За столиком стихли. Даже жевать перестали.
— Сами посудите. — Петрович обвёл попутчиков взглядом загнанного зверька. — Новая метла пришла, верно? Лютая. Власть переменилась. А что первым делом делает новая власть? Старую сволочь к ногтю. Вот и нас вызвали. Под одну гребёнку. Спросят за всё разом.
— За что с нас спрашивать-то? — подал голос третий, грузный мэр из угла. — Мы, чай, не воровали.
— А деньги дорожные? — взвился Петрович. — Те, что на трассы спускали? Где они, деньги те? До нас-то и копейки не дошло, в области всё осело, по карманам растащили! А спросят с кого? С того, кто внизу сидит. С нас! Скажут — куда подевал, Петрович, деньги-то? А я почём знаю, куда!

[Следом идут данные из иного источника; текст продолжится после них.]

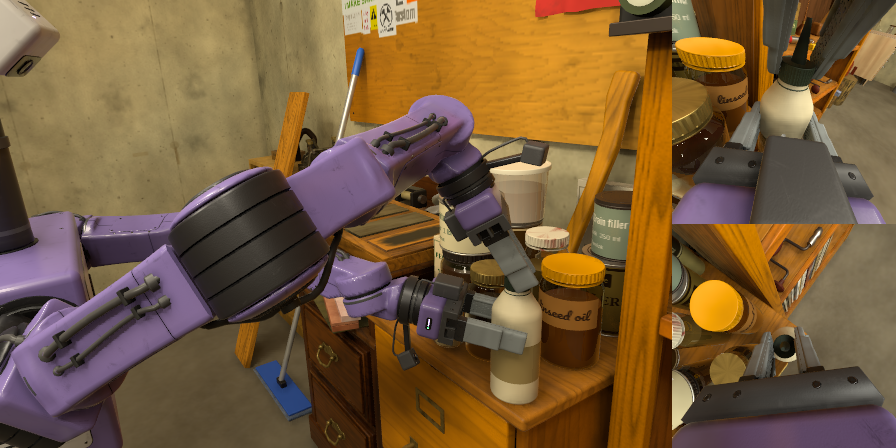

Я его их в глаза не видел!
Он осёкся, тяжело дыша, и в купе повисла тягостная тишина. Слова Петровича легли на душу каждому, потому что каждый знал — всё правда. Спускали наверху щедро, до низу не доходило ничего, а отвечать, случись чего, всегда маленькому.

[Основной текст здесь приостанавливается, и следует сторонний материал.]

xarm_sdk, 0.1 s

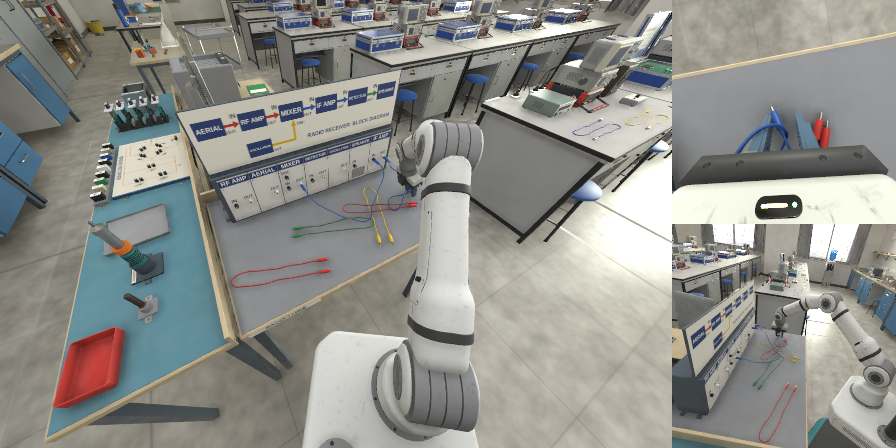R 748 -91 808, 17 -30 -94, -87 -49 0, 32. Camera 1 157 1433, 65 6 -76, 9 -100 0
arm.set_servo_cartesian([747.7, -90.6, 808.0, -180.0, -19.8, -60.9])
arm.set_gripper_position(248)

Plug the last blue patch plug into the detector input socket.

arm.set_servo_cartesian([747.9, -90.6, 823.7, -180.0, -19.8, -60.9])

Савелий медленно дожевал хлеб. Отёр пальцы о газету. И спокойно, устало сказал, как говорят люди, которым давно нечего терять.
— Да и пусть спрашивают. Пусть хоть к стенке.
Мужики обернулись к нему.
— Я ту котельную, — Савелий кивнул куда-то за окно, в сторону оставленного дома, — третью зиму скотчем держу да молитвой. Трубы гнилые, котёл на ладан дышит, запчастей нет, денег нет, из области одни отписки. А в посёлке старики, дети, роженицы. И каждую зиму я молюсь, чтоб не лопнуло, не встало и не померз никто. — Он помолчал. — Так что если меня в Столице к стенке — оно, может, и легче будет. Хоть высплюсь перед смертью.
Сказано было без надрыва, обыденно, и оттого страшно. Петрович сглотнул и отвёл глаза. Никто не нашёлся, что ответить.
За окном громыхнул встречный состав, тряхнул вагон, и стаканы тонко звякнули в подстаканниках.